Friday, December 14, 2007

Fine. I'm a Secular Progressive.

I've been trying to keep my mouth shut. It hadn't been all that hard, as I haven't been blogging about much of anything lately, but it's been getting harder.

Ted Strickland ordered a religious display be put back up at two state parks after local officials had taken them down in deference to citizens who were unhappy with government initiated religious activity, particularly activity that implied a religious preference for Christ-Worship*.

The reaction from the Ohio blogosphere has been something other than what one may expect. The right-wing sites have apparently been largely silent. More surprisingly, Plunderbund, a left wing site that is generally, if anything, more adamant on church/state issues than I am, has been silent on the matter. The lone voice has been Jerid at BSB, who has been taunting the righties with Ted's surprise co-opting of their pet issue. It seems that this is a brilliant political move for a Democrat to make.

I have long argued that meta-awareness of politics hurts the internet-based activist community. My argument goes like this: Erstwhile progressive politician does something that pisses off progressives, say voting against Habeas Corpus. Progressive on-line community says, "yeah, that sucks, but he's just making a political choice, and deciding that angry progressives pose less of a threat to his election chances than do terrorfied independents... It's important to me that he gets elected, so I can't get too mad..." at which point the candidate should realize that it can never, ever be in his best interest to vote the progressive position. Pandering has NO DOWNSIDE if nobody gets upset when he does it, and he gets more votes for doing it.

So, I realize that Mr. Strickland has always been a centrist, and I also realize that Dems have finally begun to do well by emulating Reagan's 11th commandment. As such, I was hoping that somebody else would step to the plate. But they didn't.
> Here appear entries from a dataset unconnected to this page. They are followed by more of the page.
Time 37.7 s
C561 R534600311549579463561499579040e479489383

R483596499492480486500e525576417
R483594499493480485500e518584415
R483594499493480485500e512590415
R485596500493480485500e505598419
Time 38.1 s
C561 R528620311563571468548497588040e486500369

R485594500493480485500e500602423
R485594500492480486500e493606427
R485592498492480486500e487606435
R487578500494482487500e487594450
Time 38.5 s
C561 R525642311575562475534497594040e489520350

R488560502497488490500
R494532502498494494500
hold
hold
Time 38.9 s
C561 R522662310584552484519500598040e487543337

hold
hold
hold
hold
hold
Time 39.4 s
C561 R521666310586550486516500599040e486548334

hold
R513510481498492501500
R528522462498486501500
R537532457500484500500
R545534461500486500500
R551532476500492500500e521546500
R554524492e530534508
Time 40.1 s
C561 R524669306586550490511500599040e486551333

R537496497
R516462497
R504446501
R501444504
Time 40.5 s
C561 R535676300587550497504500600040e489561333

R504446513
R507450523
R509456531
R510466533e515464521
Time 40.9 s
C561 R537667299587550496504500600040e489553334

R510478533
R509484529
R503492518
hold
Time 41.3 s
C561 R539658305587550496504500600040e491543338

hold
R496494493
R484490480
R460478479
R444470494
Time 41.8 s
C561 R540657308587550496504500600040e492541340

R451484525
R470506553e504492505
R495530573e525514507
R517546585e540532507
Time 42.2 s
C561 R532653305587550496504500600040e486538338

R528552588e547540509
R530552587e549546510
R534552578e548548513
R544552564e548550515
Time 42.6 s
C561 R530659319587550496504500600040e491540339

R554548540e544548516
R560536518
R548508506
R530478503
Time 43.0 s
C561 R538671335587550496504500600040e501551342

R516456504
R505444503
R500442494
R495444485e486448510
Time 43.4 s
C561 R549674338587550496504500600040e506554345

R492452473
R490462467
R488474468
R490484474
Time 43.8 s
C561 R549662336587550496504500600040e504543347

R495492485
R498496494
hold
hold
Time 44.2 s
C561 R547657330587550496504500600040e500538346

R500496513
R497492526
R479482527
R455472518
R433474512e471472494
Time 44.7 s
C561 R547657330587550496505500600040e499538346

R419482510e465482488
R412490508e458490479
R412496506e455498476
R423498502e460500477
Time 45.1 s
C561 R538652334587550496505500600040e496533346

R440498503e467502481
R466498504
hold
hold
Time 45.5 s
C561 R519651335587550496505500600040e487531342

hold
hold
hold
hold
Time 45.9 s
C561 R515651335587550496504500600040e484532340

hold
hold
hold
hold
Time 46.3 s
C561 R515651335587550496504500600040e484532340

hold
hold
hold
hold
The nativity scenes don't belong on state property. Period. I realize that there may be some constitutional leeway as determined by legal precedent for nativity scenes. Legal doesn't mean appropriate, and these displays seem to me to violate both the letter and the spirit of those decisions, regardless. Park officials made a reasonable decision to take down the displays, and there was no need for the governor to get involved. He took it upon himself to override the decision and declare that some religions are appropriate, and some aren't. If he were a Republican governor, I would have gone immediately ballistic. In deference, I've given myself a cooling off period. Now, Mr. Strickland, I can say quite calmly, that this was not what I hoped for when I touched the screen a year ago. I would like some tangible progress on school funding. I would like to know that, despite the situation last week, you do firmly support maternity leave for all of Ohio's working mothers. And I'd like you to put the religious pandering where it's traditional and appropriate for someone in my position to ask you to put it.

*I apologize for not using the word 'Christianity,' and in using an alternate term I intend no disrespect to the practice of Christianity or to those who worship Jesus Christ as their Lord and Savior. I'm aware that some legitimate offense will be taken, and that is why I'm apologizing. For many people, the concepts "Religion" and "Christianity" are nearly synonymous, and it is difficult for them to take the perspective that their religion is one of thousands. My use of the term "Christ-Worship" was meant to amplify and clarify the difference between generic expressions of religion (which have, if no more ethical support, more legal support), and expressions specific to a particular religion or subset of religions (pretty much always a no-no for state entities), by naming it with a convention usually applied arbitrarily to non-mainstream religions.